Charlie Chaplin karikiert im Großen Diktator die bizarren Weltherrschaftsfantasien der Nationalsozialisten, indem er einen Globus in seinem megalomanischen Diktatorenbüro jongliert - auch mit dem Hintern. Und John Cleese reagiert auf die von der Regierung George W. Bush Anfang 2002 im Vorfeld des Irakkrieges ausgemachten Achse des Bösen (Iran, Irak und Nordkorea) mit einer beleidigten Achse der genauso Bösen (Libyen, Syrien und China), einer "Achse der nicht wirklich Bösen, aber doch prinzipiell Unsympathischen" (Bulgarien, Indonesien und Russland) und natürlich um eine "Achse von Ländern, die mitunter von Schafen verlangen, Lippenstift zu tragen" (Spanien, Schottland und Neuseeland).

Es gibt Schnittchen

Und nun reagierte das Titanic-Magazin auf den Tod der Kollegen in Paris so: "TERRORHINWEIS: Für 16 Uhr ist in der Titanic-Redaktion eine Pressekonferenz angesetzt, bei der RTL, Hessischer Rundfunk, Frankfurter Rundschau und sämtliche weitere Privat- und Systemmedien anwesend sind. Für Terroristen bietet sich hier die Möglichkeit, nicht nur eine Satireredaktion auszulöschen, sondern auch die gesamte deutsche Lügenpresse. Es gibt Schnittchen (hinterher)!"

Diese Zeilen mögen schmerzen, einhegen lassen darf sich die Satire dennoch nicht. Auch nicht durch Rücksichtnahme auf eigene Belange.

Lachen als "Endlösung"

Die Bedingungen dafür sind heute so gut wie noch nie. Kaperten die Nazis seinerzeit den Simplicissimus, um ihn für ihre Zwecke zu missbrauchen, können die Kanäle der Komik heute nicht mehr so einfach verödet werden. In den Social Media findet Satire immer ihren Weg zu dankbaren Abnehmern. Ihnen verhilft sie zu einer erträglicheren Welt. Der Klerus mochte seine Inquisition haben, Hitler und Stalin ihre Mörderbrigaden, der Satire kamen sie damals schon nicht bei, weil "das Lachen die Endlösung des Rassenhasses ist" (Ephraim Kishon).
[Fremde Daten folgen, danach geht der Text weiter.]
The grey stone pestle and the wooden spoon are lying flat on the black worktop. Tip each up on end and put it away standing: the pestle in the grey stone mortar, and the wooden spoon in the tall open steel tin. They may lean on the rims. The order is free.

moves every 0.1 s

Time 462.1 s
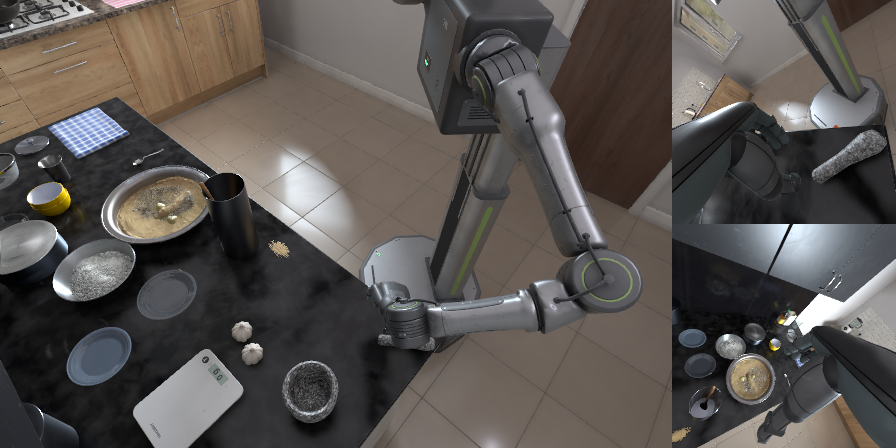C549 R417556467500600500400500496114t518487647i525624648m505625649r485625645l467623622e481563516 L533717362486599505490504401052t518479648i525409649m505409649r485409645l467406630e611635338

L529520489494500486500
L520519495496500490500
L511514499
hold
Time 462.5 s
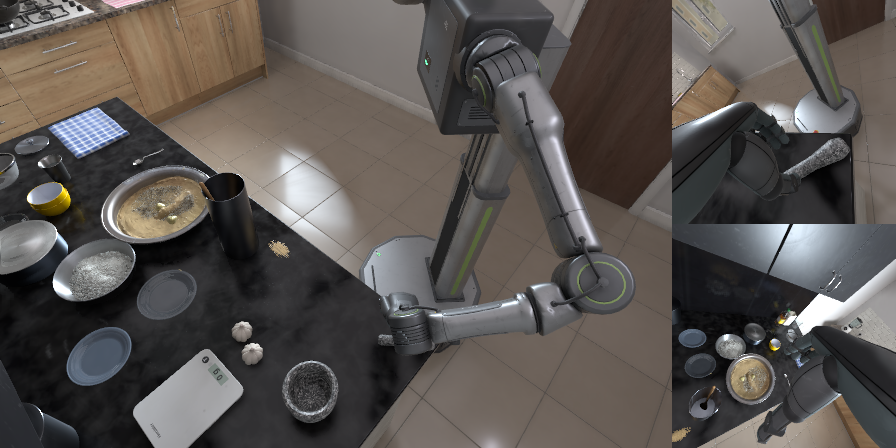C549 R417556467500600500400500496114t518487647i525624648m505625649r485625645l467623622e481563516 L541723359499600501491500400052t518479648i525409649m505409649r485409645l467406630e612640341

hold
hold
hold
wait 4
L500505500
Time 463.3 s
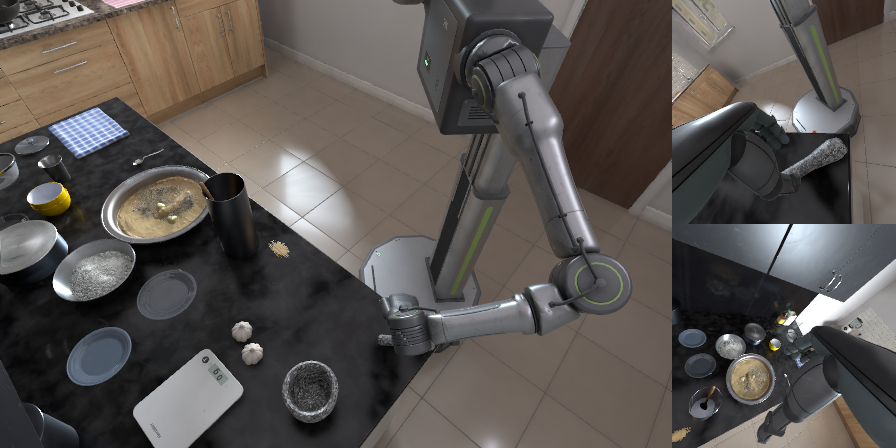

Die islamistischen Terrormilizen mögen ihre Schläfer überall auf der Welt platziert haben, sie können der Satire heute aber noch weniger anhaben als seinerzeit Faschismus und Kommunismus, weil sie im weltweiten Netz nicht "ausmerzbar" ist - auch in den arabischen Ländern nicht: Palästinensische Schauspieler stellen auf Memri TV eine Straßensperre der IS-Milizen nach. Endlich verirrt sich ein Christ dorthin, den die IS-Leute natürlich unbedingt erschießen wollen, um "Bonuspunkte" für das Paradies zu sammeln. Wer ihn denn nun töten darf, darüber geraten sie aber so heftig in Streit, dass der gute Christ vor lauter Aufregung an einem Herzinfarkt stirbt. Alle Wiederbelebungsversuche und Anrufungen Allahs nützen schlechterdings nichts: Shit happens and then you die.

Es ist alles lächerlich, wenn man an das Leben denkt. Es ist lebendig, wenn man alles lächerlich macht. (Christoph Prantner, DER STANDARD, 10./11.1.2015)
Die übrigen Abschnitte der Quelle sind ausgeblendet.